A palavra “elite” é tão usada que talvez os mais jovens imaginem que ela sempre esteve aí, com essa mesma carinha, desde quando o mundo é mundo. Não é bem assim!

Até o início dos anos noventa, a palavra “elite” não era frequente nos discursos de políticos e muito menos na academia. Aqui e ali aparecia a palavra “elitismo”, mas sem muitas consequências. No entanto, durante a campanha presidencial de 1989, em especial por parte da retórica de Fernando Collor e seus partidários, a palavra “elite” ganhou destaque. Ela entrou para o vocabulário de Collor vindo de intelectuais de direita, cujos textos de caráter mais jornalístico foram absorvidos por ele. Nesses textos, ela apareceu em virtude de derivados da “teoria da circulação das elites”, de Vilfredo Pareto. Naquela época os ventos sopravam tão a favor de Collor que ele, mesmo sem ter uma formação intelectual séria, conseguia usar bem, e até com certa propriedade, tudo que lhe caía nas mãos.

Collor teve de enfrentar dois adversários enraizados na então chamada “classe operária” ou, de modo mais amplo, “movimento social dos trabalhadores”. Brizola e Lula eram esses adversários.
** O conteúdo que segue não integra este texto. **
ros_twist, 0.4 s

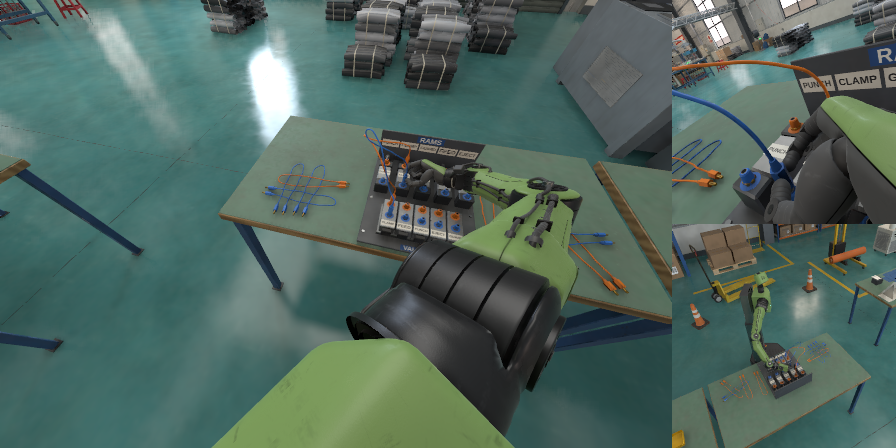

Collor foi suficientemente esperto e, ao ser denominado por eles como “candidato herdeiro da Ditadura Militar”, retrucou com um inesperado vocabulário. Chamou Lula e Brizola, o primeiro mais que o segundo, de “candidatos das elites”. Lula e Brizola ficaram espantados. Riram. Acharam que a pecha não ia emplacar. Como que eles, historicamente ligados aos trabalhadores, iriam ser os “candidatos das elites”?

O que eles não haviam notado é que Collor tinha outro nome para um grupo social que até então não havia sido contabilizado: ele chamou de “descamisados” a massa de miseráveis do campo e da cidade que não pertencia a nenhum sindicato, e chamou de “trabalhadores” os da classe média baixa que perdiam poder aquisitivo com a inflação. Esses dois setores populosos tinham adquirido suficiente ressentimento para com o trabalhador urbano sindicalizado que, com suas greves e sua formação escolar melhor, começava a ter um padrão de vida distante dos miseráveis e até já deixava para trás as classes médias decadentes. Esse trabalhador urbano sindicalizado e mais escolarizado, que naturalmente votaria em Lula e, de certo modo, em Brizola, entrou para um grupo social que Collor chamou de “elites”.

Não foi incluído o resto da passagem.